El médico forense ya había llegado y su nerviosismo era evidente.

– ¿Quién demonios entra a la fuerza en un tanatorio? -exclamó.

– ¿Dónde están los cadáveres de Holberg y Audur? -preguntó Erlendur.

El forense miró a Erlendur.

– ¿Tiene esto algo que ver con el asesinato de Holberg? -dijo.

– Es posible -repuso Erlendur-. ¡Rápido, rápido!

– El depósito de cadáveres está ahí detrás -informó el forense.

Le siguieron hasta una puerta.

– ¿Esta puerta no suele estar cerrada con llave? -preguntó Sigurdur Óli.

– ¿Quién va a robar cadáveres? -susurró el forense, parándose en seco al entrar en la habitación.

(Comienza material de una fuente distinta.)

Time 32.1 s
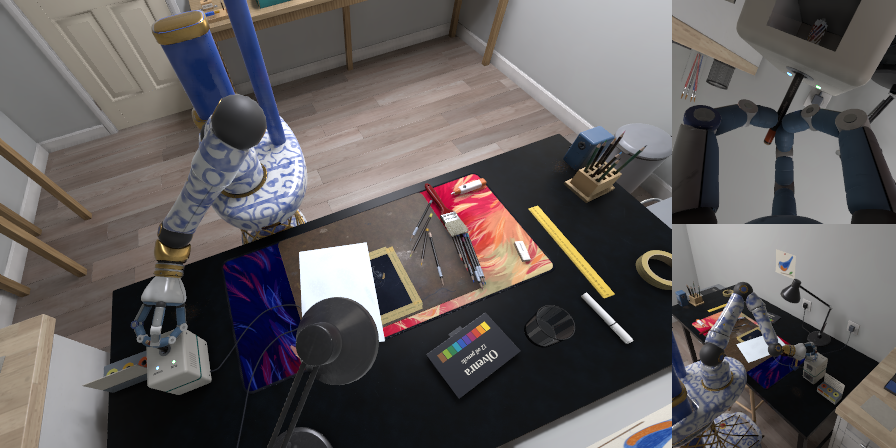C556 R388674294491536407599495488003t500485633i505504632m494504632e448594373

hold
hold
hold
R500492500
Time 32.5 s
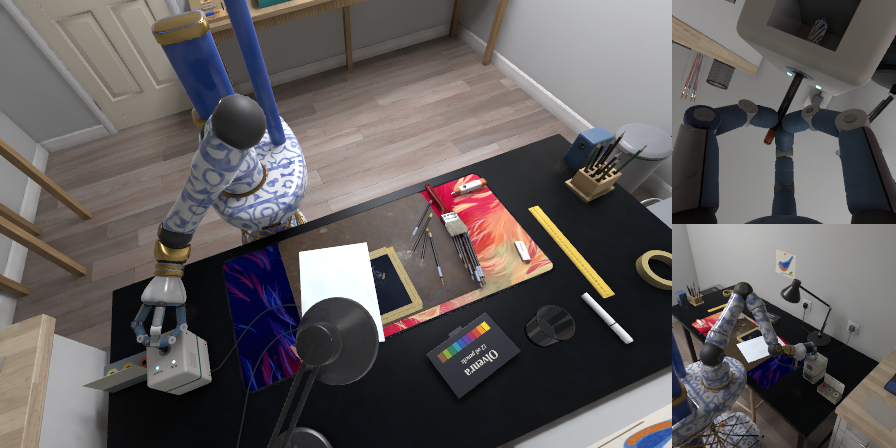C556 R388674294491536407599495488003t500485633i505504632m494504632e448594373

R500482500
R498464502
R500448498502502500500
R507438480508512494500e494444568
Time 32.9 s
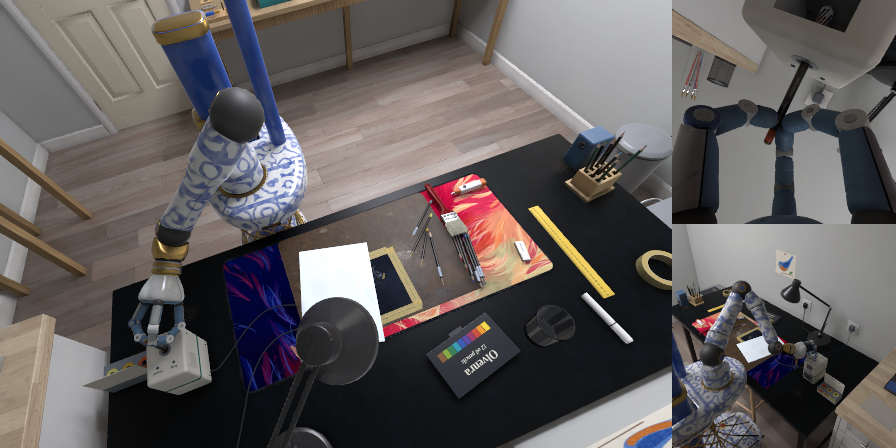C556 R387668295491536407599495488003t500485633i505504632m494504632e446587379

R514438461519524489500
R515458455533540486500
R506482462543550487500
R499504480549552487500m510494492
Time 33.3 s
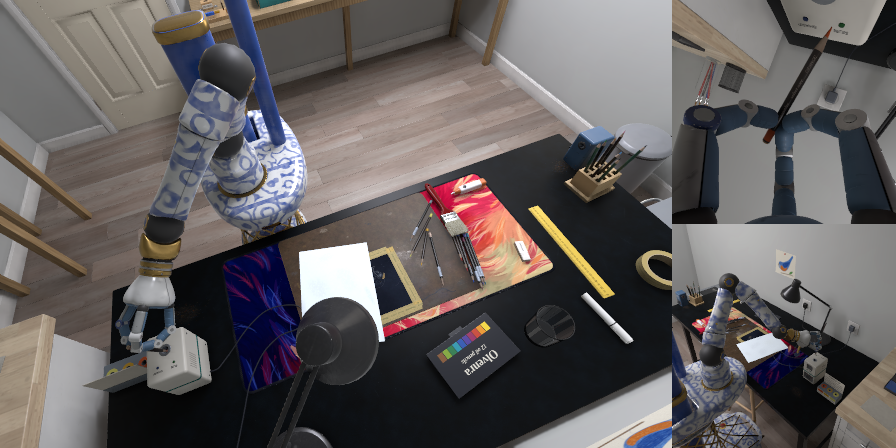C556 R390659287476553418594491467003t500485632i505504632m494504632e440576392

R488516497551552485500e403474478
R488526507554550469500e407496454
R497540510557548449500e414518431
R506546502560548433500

– ¿Qué ocurre? -inquirió Erlendur.

– La niña no está -dijo el forense como si no creyera lo que veían sus ojos.

Con paso apresurado fue hasta el fondo de la habitación, donde abrió la puerta de un habitáculo y encendió la luz.

– ¿Qué? -exclamó Erlendur.

– El ataúd tampoco está -añadió el forense, mientras miraba a Erlendur y Sigurdur Óli alternativamente-. Teníamos un ataúd nuevo para ella. ¿Quién puede haber hecho una cosa semejante? ¿A quién puede ocurrírsele una barbaridad semejante?

– Se llama Einar -dijo Erlendur-. Y no es ninguna barbaridad.

Se dio la vuelta y salió rápidamente del tanatorio con Sigurdur Óli pisándole los talones.